In Papyrus, everyone was required to tell their story. They were born, they wrote, and they lived. It was
the way things had gone as far back as anyone could remember. Word was religion and ruled with an
iron fist, and those with no story were given one or deleted. There was no standard number of books a
citizen had to release, but they all had to write at least one before their twenty-first birthday.
Strange pushed away from the desk with a scowl and dropped down next to her at eye-level. “This is no
time for hobbies, Wordless. Your Primary Review with the Registry is weeks away, and you have nothing
to show. If you can’t produce planning notes or the start of a draft, I’m afraid I’ll lose you.” The cool silk
of his caress to her face drew her attention. She looked from the acrylic portrait taking shape beneath
her paintbrush. “I can’t do this without you. You’re my muse. Let me help you,” he whispered.
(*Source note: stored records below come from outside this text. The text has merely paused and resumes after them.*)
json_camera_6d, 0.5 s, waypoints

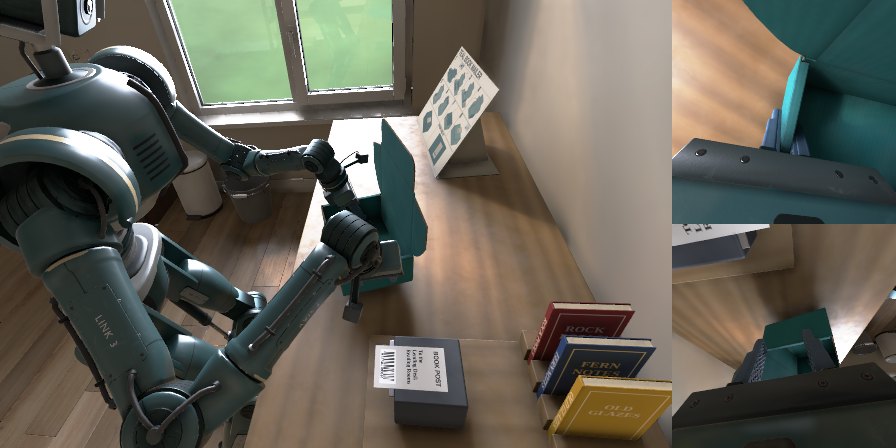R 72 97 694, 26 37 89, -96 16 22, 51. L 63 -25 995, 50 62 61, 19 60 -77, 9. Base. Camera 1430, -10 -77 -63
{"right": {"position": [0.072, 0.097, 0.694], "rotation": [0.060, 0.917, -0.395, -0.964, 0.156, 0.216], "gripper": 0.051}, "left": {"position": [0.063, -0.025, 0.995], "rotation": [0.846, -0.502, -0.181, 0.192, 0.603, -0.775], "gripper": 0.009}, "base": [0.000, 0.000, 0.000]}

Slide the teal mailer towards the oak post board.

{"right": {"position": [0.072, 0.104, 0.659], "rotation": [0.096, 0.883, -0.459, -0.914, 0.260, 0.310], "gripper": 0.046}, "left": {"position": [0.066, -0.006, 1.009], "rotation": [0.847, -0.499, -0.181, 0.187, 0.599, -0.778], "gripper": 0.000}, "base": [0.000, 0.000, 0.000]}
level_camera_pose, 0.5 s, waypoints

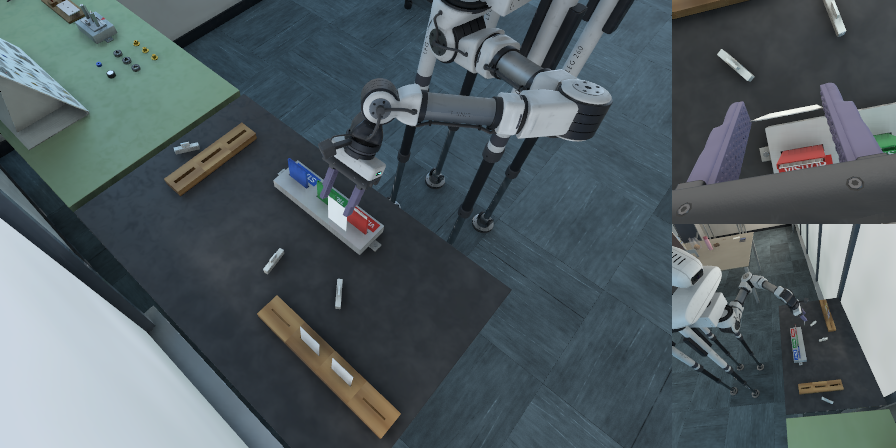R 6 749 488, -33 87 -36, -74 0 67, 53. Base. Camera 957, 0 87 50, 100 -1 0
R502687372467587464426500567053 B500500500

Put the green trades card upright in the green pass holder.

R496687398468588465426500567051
“Muses are something writers made up to get laid.” Her smile teased and revealed nothing of the
thunderous roll of her heart beneath her ribcage. His kiss swept her anxiety under the rug and made her
feel like prose, and yet she didn’t have the words to describe it. Anything she wrote felt colorless,
nothing like this kaleidoscope of bliss Strange inspired.
His nose bumped hers as he stared at her. “Let me write for you.”
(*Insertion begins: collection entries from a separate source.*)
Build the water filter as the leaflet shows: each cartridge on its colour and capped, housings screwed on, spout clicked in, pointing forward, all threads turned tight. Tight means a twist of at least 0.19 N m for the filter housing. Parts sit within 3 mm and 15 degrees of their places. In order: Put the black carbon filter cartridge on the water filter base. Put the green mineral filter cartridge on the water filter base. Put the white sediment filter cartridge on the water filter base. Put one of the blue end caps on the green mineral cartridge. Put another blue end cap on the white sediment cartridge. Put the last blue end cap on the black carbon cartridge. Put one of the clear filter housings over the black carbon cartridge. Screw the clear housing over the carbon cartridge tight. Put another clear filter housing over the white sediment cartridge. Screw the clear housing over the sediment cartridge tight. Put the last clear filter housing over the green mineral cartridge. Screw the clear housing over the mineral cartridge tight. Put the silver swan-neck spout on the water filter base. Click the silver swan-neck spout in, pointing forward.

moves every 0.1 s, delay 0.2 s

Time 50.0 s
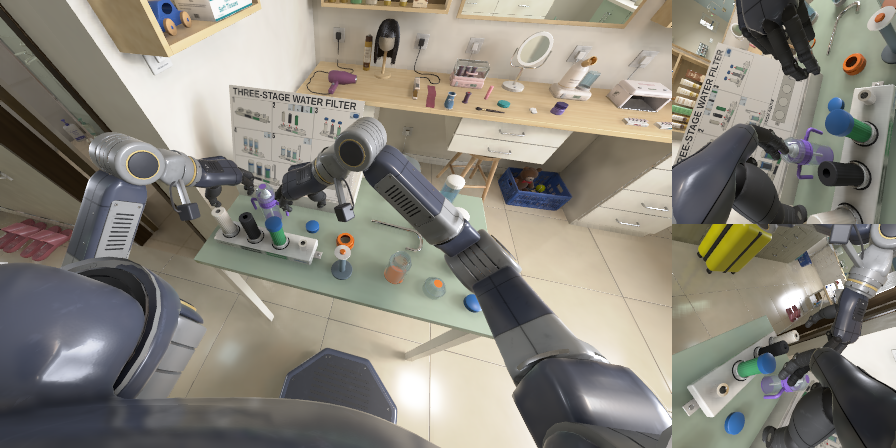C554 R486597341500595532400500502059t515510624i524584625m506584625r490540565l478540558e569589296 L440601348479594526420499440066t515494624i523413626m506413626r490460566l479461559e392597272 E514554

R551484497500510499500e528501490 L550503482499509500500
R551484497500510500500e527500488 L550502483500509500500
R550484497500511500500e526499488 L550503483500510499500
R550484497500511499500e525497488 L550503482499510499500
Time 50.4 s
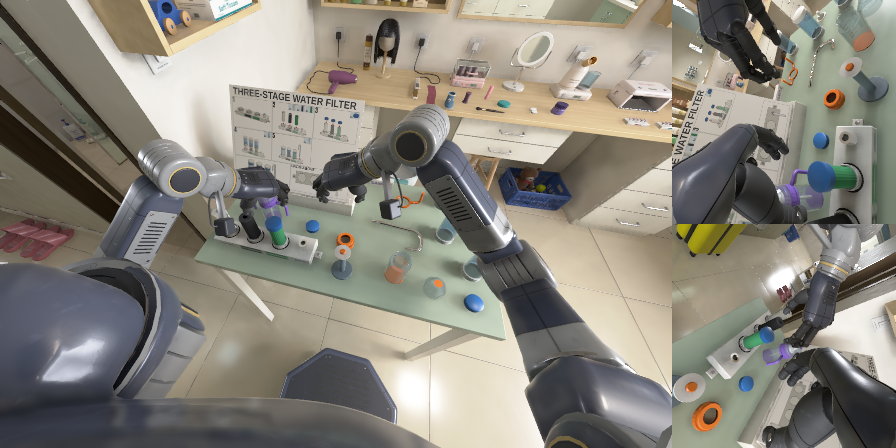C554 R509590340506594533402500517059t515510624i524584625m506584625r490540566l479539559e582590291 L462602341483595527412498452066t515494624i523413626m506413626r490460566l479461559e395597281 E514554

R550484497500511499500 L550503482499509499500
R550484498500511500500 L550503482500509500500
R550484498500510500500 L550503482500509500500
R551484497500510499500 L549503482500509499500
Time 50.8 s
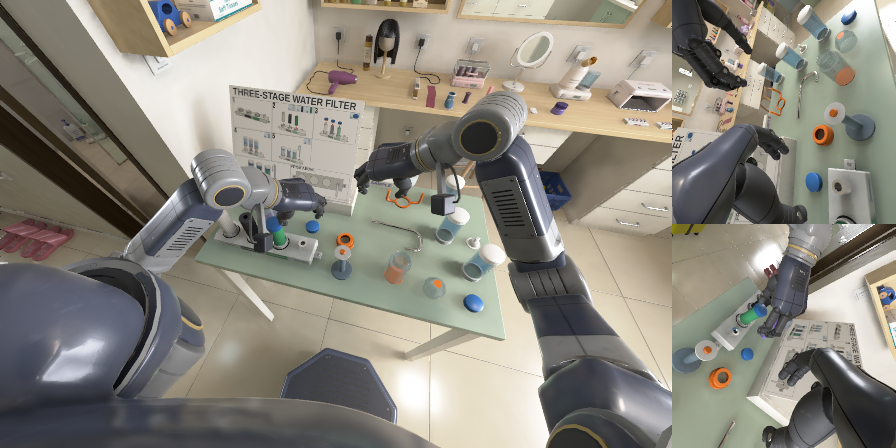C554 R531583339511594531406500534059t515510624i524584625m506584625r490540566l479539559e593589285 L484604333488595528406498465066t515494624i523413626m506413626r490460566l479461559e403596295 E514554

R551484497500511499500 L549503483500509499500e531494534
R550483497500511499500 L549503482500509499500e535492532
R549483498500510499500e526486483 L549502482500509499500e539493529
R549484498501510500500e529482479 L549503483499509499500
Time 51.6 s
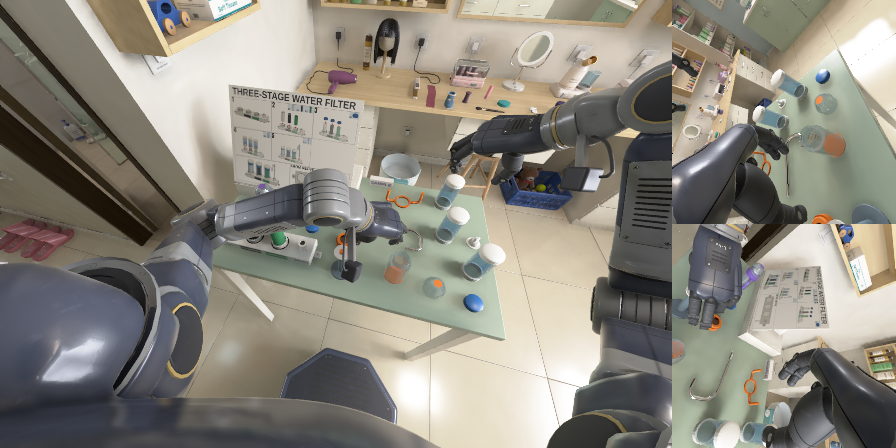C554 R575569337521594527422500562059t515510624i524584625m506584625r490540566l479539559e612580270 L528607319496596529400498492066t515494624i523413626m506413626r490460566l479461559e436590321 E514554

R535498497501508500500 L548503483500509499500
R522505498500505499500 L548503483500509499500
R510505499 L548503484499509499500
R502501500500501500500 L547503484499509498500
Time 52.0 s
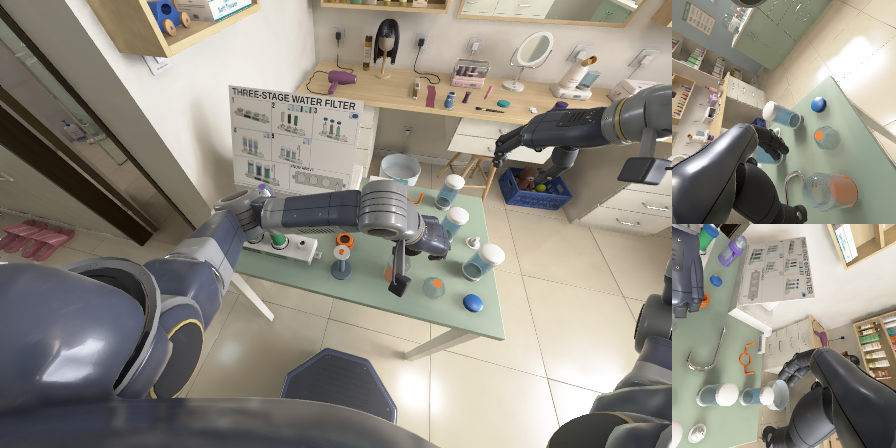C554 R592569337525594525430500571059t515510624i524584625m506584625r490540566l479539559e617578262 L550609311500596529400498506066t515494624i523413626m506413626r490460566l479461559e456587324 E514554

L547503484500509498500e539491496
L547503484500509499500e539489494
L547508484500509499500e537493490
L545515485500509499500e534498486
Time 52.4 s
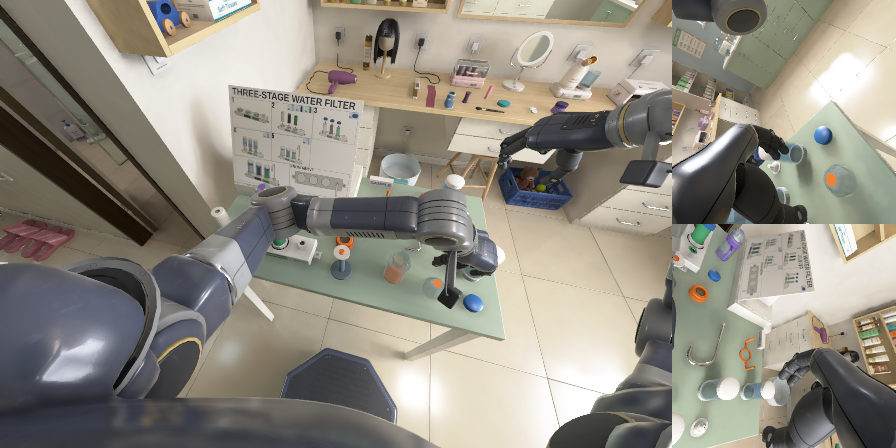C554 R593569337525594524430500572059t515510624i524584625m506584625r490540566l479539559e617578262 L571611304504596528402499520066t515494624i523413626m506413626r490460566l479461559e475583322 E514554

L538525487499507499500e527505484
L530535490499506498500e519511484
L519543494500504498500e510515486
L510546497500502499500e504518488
She shook her head swiftly. “No. You have your own work to do. I don’t want you jeopardizing your next
review. They’ll cut your funding if you haven’t met word-count goals, and you’re barely eating enough as
is. This whole mess makes me wish I could…”
“What?”
“…Rebel. Break with the status quo. I’d give them a story they’d be able to visualize.”
Throughout Papyrus, Tuesday’s new book releases were rolling off trucks and filling bookstores, which
meant government aid cards were reloaded. The pink sun crawled over the horizon, turning her room
blood orange, and Wordless grumbled at her vivid dreams cut short. She dragged over to her desk to try
working on her manuscript but didn’t get past powering on the Word Processor before giving up.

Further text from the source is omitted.